To acknowledge your fears is in a sense to be freed to be who you really are, another flawed and vulnerable human being trying to be better. And rather than a contest of opponents or enemies, conversation ends up becoming a place of welcome, where we are all accepted and seen as we are.
Rather than a contest of opponents or enemies, conversation ends up becoming a place of welcome, where we are all accepted and seen as we are.
3. A good starting point for conversation: Learn to be interested in other people.
When I was in film school, the film and TV producer Tom Nunan gave us a series of “nuggets” of advice about working in Hollywood. And his very first nugget was this: “Always be nice.”
It sounds like common sense. Also, you can hide quite a vast array of cruelties behind a “nice” exterior.
But Nunan went on to explain that he did not mean niceness in the sense of being polite or presenting the appearance that you care. No; what he meant was, we all need to develop a practice of actually being interested in other people, to be curious about their lives not for any purpose of our own, but just because they are out here having lives, too. To put it another way, we need to work at being a friend.

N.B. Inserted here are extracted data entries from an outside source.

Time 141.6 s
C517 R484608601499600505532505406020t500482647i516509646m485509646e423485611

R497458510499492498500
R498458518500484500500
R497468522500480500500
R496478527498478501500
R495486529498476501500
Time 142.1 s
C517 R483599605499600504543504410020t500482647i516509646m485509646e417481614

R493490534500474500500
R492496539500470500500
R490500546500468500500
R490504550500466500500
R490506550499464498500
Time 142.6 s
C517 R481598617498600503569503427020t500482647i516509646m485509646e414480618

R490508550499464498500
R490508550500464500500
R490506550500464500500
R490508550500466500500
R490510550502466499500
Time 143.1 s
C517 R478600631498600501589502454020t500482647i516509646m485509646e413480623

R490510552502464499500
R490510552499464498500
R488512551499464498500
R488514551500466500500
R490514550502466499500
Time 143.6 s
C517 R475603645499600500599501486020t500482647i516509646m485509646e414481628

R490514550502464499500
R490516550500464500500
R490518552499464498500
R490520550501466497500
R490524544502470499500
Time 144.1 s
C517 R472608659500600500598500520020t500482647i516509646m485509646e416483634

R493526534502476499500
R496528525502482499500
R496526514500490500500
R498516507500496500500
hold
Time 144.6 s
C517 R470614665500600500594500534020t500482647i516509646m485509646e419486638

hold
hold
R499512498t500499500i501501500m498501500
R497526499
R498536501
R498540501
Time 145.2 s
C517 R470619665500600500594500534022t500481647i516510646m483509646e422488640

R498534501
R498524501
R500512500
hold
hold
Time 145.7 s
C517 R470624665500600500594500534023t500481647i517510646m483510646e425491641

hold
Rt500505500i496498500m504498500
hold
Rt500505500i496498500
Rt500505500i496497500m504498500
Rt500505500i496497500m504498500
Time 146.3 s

For most of us, that takes practice. It takes real effort to develop a disposition of interest in others, to learn to step aside from the worries and agendas of our own lives to fully see the others in front of us and give them our attention.
But like everything you practice, the more you do it, the better you get at it. And the more fun it can become, too. When we’re actually curious about other people, we open ourselves up to the possibility of being surprised, maybe even to whole new relationships. The world goes from something we have to push through to get to where we need to go to a setting for adventure.
What would it be like to enter into interactions with others with the question, “I wonder where this conversation will take us?” What would it be like for church officials to meet with those who have left the church thinking, “I wonder what can I learn?”
What would it be like for church officials to meet with those who have left the church thinking, “I wonder what can I learn?”
4. Look to the Annunciation.
Think of Mary at the Annunciation. She is just going about her own life.
Then the angel Gabriel shows up out of nowhere. We have no sense that she was expecting him. It is not even clear he bothered with human conventions like knocking first. In most artistic presentations he just shows up in her room. And at his first words, she is “greatly troubled.”
It seems to me this is an apt image for us. Real conversation usually does not happen on a schedule or by our plans. Our conversation partner is also not what we expected or how we want them to be. It may make them seem anything from rude to terrifying, and yet they are in fact an angel. They come bearing gifts.
We do not have to understand those gifts in the moment, or even like them. Our job is just to listen now, and then to hold what we have been given in the silence of our hearts and let it grow.
In the church we sometimes characterize those who have left as disaffected or lost. But in fact maybe they are the angels that God has sent to help us become what he wants us to be.